Не слишком хорошо известной в Москве оказалась Швейцария. Сама страна справедливо получила у переводчиков Посольского приказа определение «вольной речи посполитой», а Женева была помещена в Италии. Возможно, переводчик перепутал ее с Генуей[1472].
Это логично, учитывая далекое от ученых доктрин и политической борьбы происхождение новостей в переводных Курантах, а также ориентацию этой газеты на чтение государем и высшей московской бюрократией. Происхождение этой газеты, как уже отмечали Дэниэл Кларк Уо и Ингрид Майер, теснее связано с посольскими обычаями и задачами тайной политики: письмами и отписками приграничных воевод и их доносителей, наказами и статейными списками посольских служащих, расспросными речами иммигрантов из Европы и других уголков мира, – чем с общественным мнением и публицистикой[1473]. Посольский приказ на всем протяжении своего существования культивировал емкие нравоучительные сказания (exempla), призванные объяснить не само по себе прошлое, а политическую актуальность и извлечь из этих сказаний наиболее благоприятные для московской политической практики прецеденты. Этой цели соответствовали и исторические памятники вроде Хронографа или Степенной книги, и наглядные визуальные источники – родословные древа, европейские иллюстрированные хроники и космографии. Христианско-имперский идеал русского настоящего и его исторические корни со времен формирования посольского образа истории в XVII – начале XVIII в. не поменялись[1474].

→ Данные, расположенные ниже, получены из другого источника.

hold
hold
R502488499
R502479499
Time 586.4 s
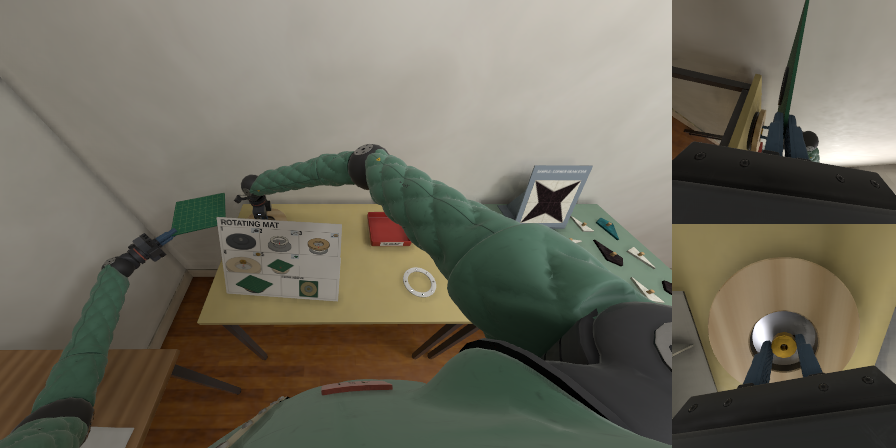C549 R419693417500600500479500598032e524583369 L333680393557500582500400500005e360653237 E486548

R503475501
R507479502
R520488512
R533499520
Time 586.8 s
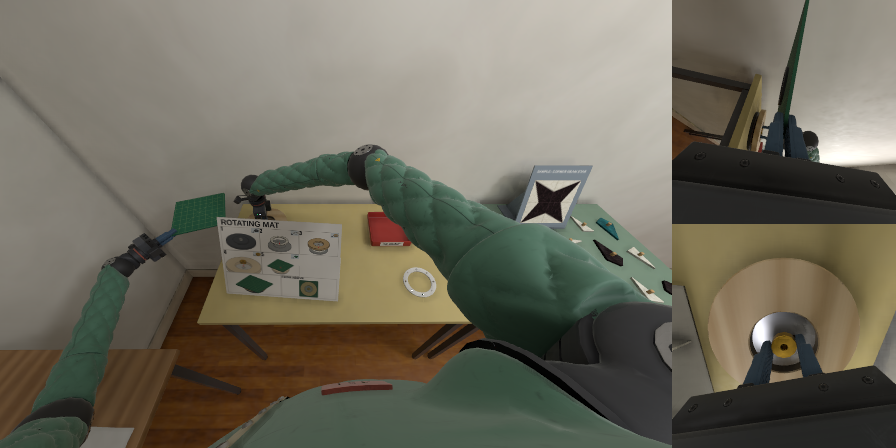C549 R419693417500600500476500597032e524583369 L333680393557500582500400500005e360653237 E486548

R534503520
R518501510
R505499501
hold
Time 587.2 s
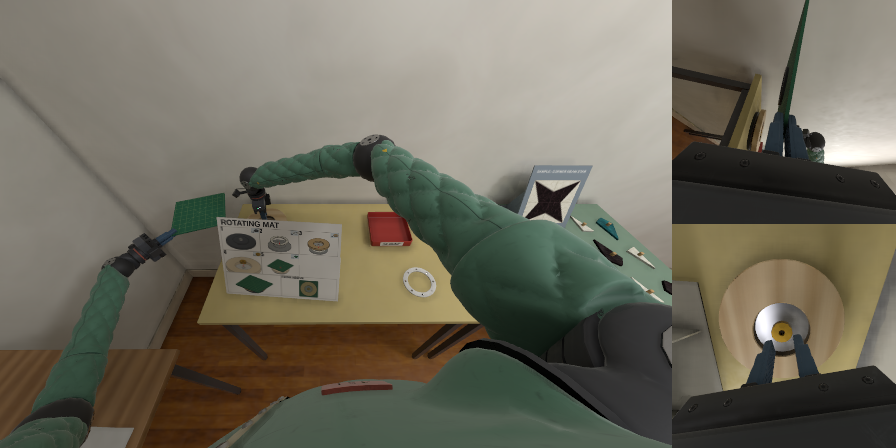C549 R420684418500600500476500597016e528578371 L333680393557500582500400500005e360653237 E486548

В отношении украинских территорий Москва со времен Смуты занимала более жесткую позицию, чем в борьбе за польский и литовский престолы, а после присоединения Запорожского войска царю Алексею Михайловичу приходилось лавировать, чтобы не отвадить казаков. Требования прав и вольностей народа руского, озвученные Запорожским войском в 1622–1623 гг., в Москве не признавали[1475].

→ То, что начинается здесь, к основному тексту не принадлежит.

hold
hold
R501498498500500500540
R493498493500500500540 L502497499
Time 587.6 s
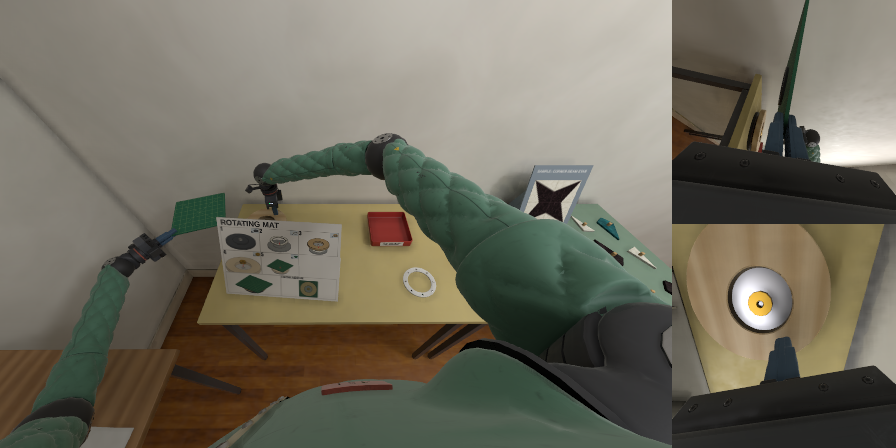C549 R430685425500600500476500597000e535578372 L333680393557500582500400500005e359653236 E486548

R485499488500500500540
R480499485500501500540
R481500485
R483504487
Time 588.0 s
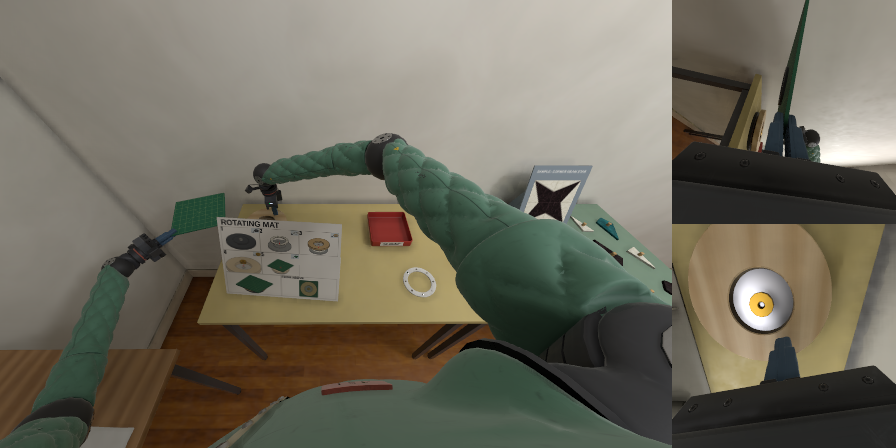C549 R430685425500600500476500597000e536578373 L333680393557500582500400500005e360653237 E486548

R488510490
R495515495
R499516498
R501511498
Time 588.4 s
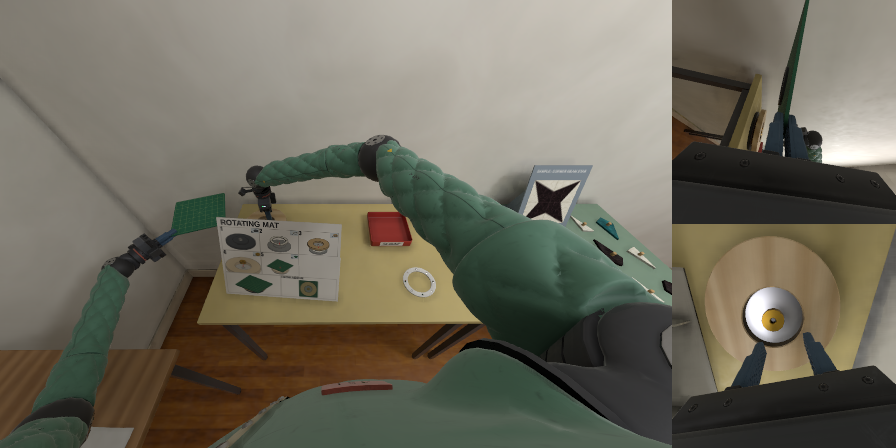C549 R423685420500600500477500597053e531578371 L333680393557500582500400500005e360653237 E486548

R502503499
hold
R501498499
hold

После смерти Богдана Хмельницкого посольство Богдана Матвеевича Хитрово и Ивана Афанасьевича Прончищева в ноябре 1657 г. должно было вместе с новым гетманом жалованной грамотой подтвердить «войсковые права и вольности»[1476]. Уступки звучали с обеих сторон на фоне готовящегося в Москве «избрания» Алексея Михайловича на польский и литовский престолы. Не прошло и двух лет, как признанный в Москве гетман Иван Выговский совместно с королевскими представителями разработал проект Гадячской унии, предполагавший денонсацию Переяславских соглашений и в первоначальной версии вступление Русского княжества по образу Литовского княжества (in Ducatum Russiae na kształt Księstwa Litewskiego), а в постановлении сейма – в качестве Третьего народа (naród Ruski) в федеративное объединение с Короной Польской и Великим княжеством Литовским (wszystka Rzeczpospolita narodu Polskiego i Wielkiego Księstwa Litewskiego i Ruskiego)[1477]. Сейм не поддержал эту инициативу, однако тенденция казаков к республиканскому федерализму была налицо, и московским церковным и светским властям приходилось ее отчасти признавать. Так, на Переяславскую раду 1659 г. царь лишь утвердил своим указом полностью независимый от московского представительства состав рады (включая чернь) и велел выбрать нового гетмана. Федерализм был ослаблен навязанным из Москвы воеводским управлением, налоговой и церковной зависимостью, а также предписанием новоизбранному гетману приезжать в Москву, чтобы государевы очи видеть[1478]. Царь Алексей Михайлович допускал, по всей видимости, и далее, что вольное вхождение Запорожского войска под его власть будет одновременно и концом вольности. Об этом свидетельствует, например, то, что Московские статьи 1665 г., формально подтвердившие казацкие вольности, предполагали исполнение и контроль со стороны царских воевод[1479]. Опосредованно требования прав и вольностей были восприняты российской православной элитой после Тринадцатилетней войны, но не подразумевали ни федерализма, ни идеи шляхетско-казацкой демократии.